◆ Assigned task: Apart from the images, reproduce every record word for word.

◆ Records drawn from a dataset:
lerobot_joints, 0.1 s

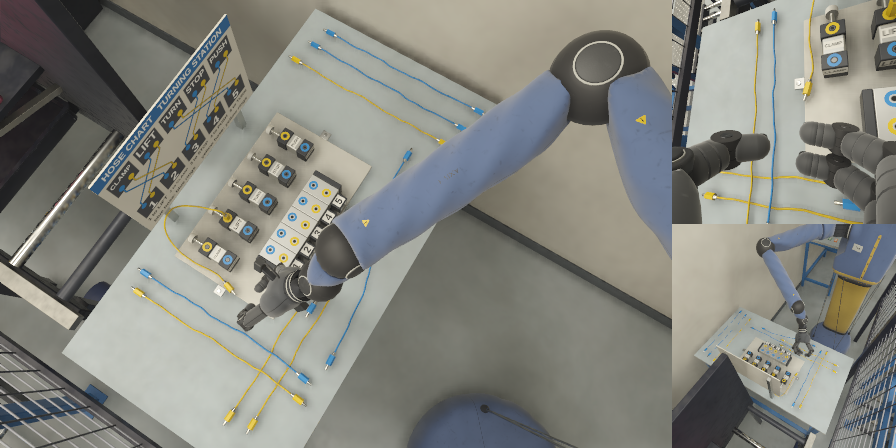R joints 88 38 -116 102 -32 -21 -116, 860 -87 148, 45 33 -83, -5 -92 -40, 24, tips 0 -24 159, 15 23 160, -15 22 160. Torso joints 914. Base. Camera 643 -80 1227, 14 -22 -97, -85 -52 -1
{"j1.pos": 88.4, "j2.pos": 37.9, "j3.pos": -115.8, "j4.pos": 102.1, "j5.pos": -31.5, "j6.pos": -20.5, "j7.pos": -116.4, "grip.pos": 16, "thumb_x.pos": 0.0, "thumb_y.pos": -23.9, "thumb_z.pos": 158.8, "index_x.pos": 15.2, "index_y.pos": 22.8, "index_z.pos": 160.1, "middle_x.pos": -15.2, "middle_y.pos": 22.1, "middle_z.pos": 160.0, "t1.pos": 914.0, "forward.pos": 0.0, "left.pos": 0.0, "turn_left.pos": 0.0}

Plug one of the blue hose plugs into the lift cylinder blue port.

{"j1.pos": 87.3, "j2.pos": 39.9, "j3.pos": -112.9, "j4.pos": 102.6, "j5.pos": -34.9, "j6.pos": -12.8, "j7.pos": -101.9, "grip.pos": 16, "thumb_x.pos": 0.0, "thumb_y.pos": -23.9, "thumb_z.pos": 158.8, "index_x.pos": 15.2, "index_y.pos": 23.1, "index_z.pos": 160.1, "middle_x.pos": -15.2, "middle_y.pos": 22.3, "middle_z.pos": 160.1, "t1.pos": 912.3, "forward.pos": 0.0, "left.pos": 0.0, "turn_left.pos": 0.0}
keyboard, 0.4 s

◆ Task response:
lerobot_joints, 0.1 s

R joints 88 38 -116 102 -32 -21 -116, 860 -87 148, 45 33 -83, -5 -92 -40, 24, tips 0 -24 159, 15 23 160, -15 22 160. Torso joints 914. Base. Camera 643 -80 1227, 14 -22 -97, -85 -52 -1
{"j1.pos": 88.4, "j2.pos": 37.9, "j3.pos": -115.8, "j4.pos": 102.1, "j5.pos": -31.5, "j6.pos": -20.5, "j7.pos": -116.4, "grip.pos": 16, "thumb_x.pos": 0.0, "thumb_y.pos": -23.9, "thumb_z.pos": 158.8, "index_x.pos": 15.2, "index_y.pos": 22.8, "index_z.pos": 160.1, "middle_x.pos": -15.2, "middle_y.pos": 22.1, "middle_z.pos": 160.0, "t1.pos": 914.0, "forward.pos": 0.0, "left.pos": 0.0, "turn_left.pos": 0.0}

Plug one of the blue hose plugs into the lift cylinder blue port.

{"j1.pos": 87.3, "j2.pos": 39.9, "j3.pos": -112.9, "j4.pos": 102.6, "j5.pos": -34.9, "j6.pos": -12.8, "j7.pos": -101.9, "grip.pos": 16, "thumb_x.pos": 0.0, "thumb_y.pos": -23.9, "thumb_z.pos": 158.8, "index_x.pos": 15.2, "index_y.pos": 23.1, "index_z.pos": 160.1, "middle_x.pos": -15.2, "middle_y.pos": 22.3, "middle_z.pos": 160.1, "t1.pos": 912.3, "forward.pos": 0.0, "left.pos": 0.0, "turn_left.pos": 0.0}
keyboard, 0.4 s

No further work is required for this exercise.